The oil market has also been driven by the prolonged clash between Washington and Beijing over trade, and the knock-on effects on economic growth. Their dispute has already almost halved oil-consumption growth, Citigroup Inc. said earlier this month.

The world’s two largest economies will head into another round of high-level trade talks following China’s week-long national holidays starting Oct. 1. Beijing said it would continue to open up its financial markets amid reports that the U.S. is considering restrictions on fund flows to China.

Other oil-market news:
  • The attacks on Saudi Arabia’s oil facilities have added impetus to Asian buyers’ efforts to diversify their import mix away from the Middle East. The main beneficiary may be the U.S.
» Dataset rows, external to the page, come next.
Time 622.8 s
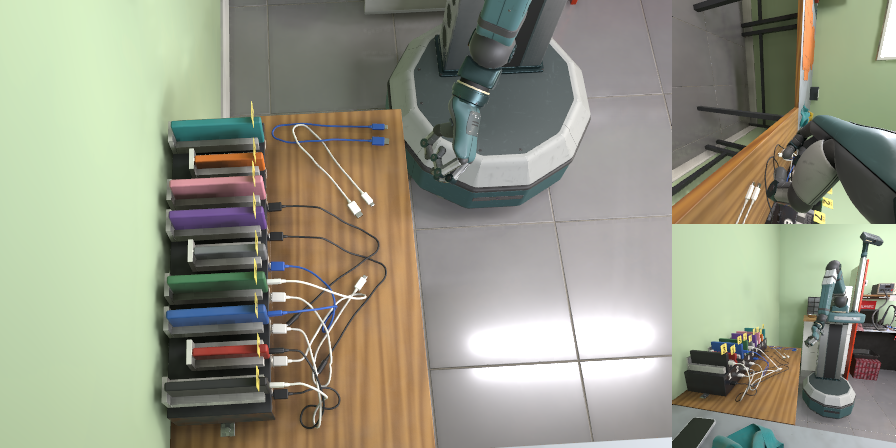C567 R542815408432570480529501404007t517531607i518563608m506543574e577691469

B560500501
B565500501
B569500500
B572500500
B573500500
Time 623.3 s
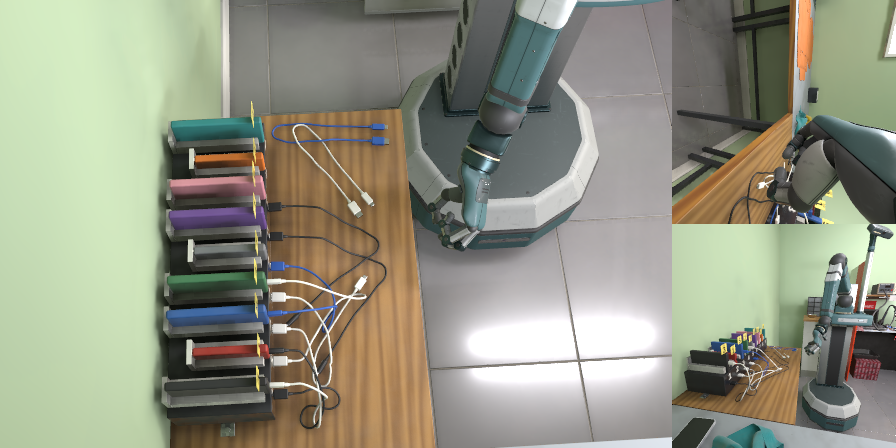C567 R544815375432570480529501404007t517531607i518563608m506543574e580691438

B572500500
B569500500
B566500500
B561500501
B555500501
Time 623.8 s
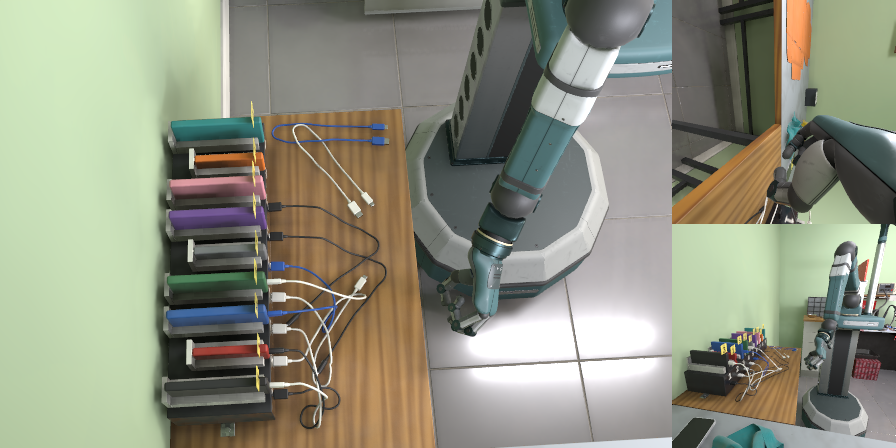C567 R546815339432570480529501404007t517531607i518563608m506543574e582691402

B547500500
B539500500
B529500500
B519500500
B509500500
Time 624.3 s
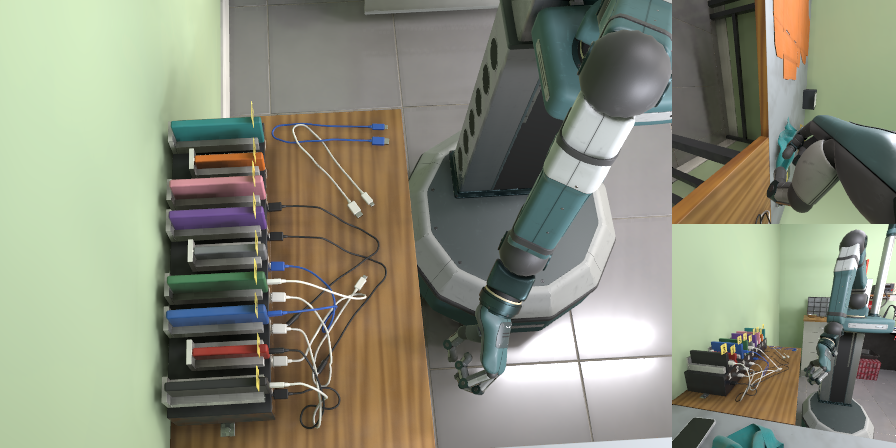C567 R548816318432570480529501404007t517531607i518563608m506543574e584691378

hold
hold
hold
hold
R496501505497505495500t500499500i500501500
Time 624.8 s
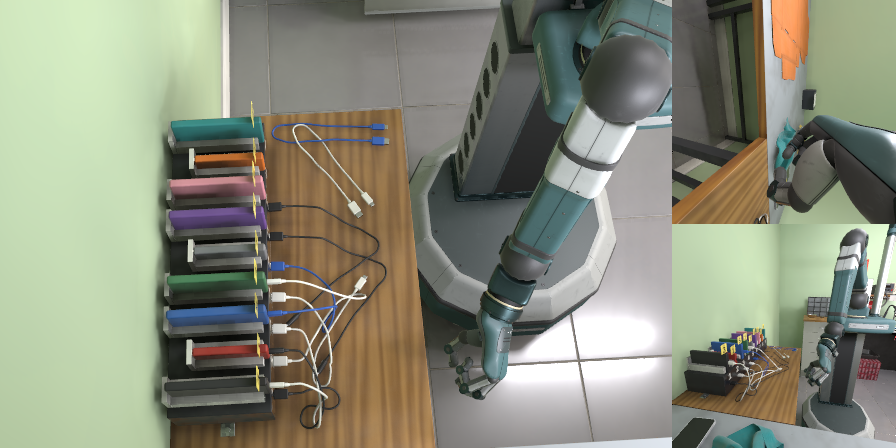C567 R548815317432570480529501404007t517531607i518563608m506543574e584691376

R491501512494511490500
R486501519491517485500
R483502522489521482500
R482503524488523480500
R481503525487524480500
  • Crude buyers are scrambling to find replacements for vessels owned by units of China’s COSCO Shipping Energy Transportation Co. after they were slapped with U.S. sanctions. Indian Oil Corp. and Nayara Energy Ltd. are set to pay at least 20% more than before the sanctions for two replacement ships.
  • Working oil rigs in the U.S. declined by six last week to 713, the lowest since May 2017, according to data released Friday by oilfield-services provider Baker Hughes.
  • Oil investors piled into short positions as the market shook off the disruption from attacks on Saudi Arabian oil facilities.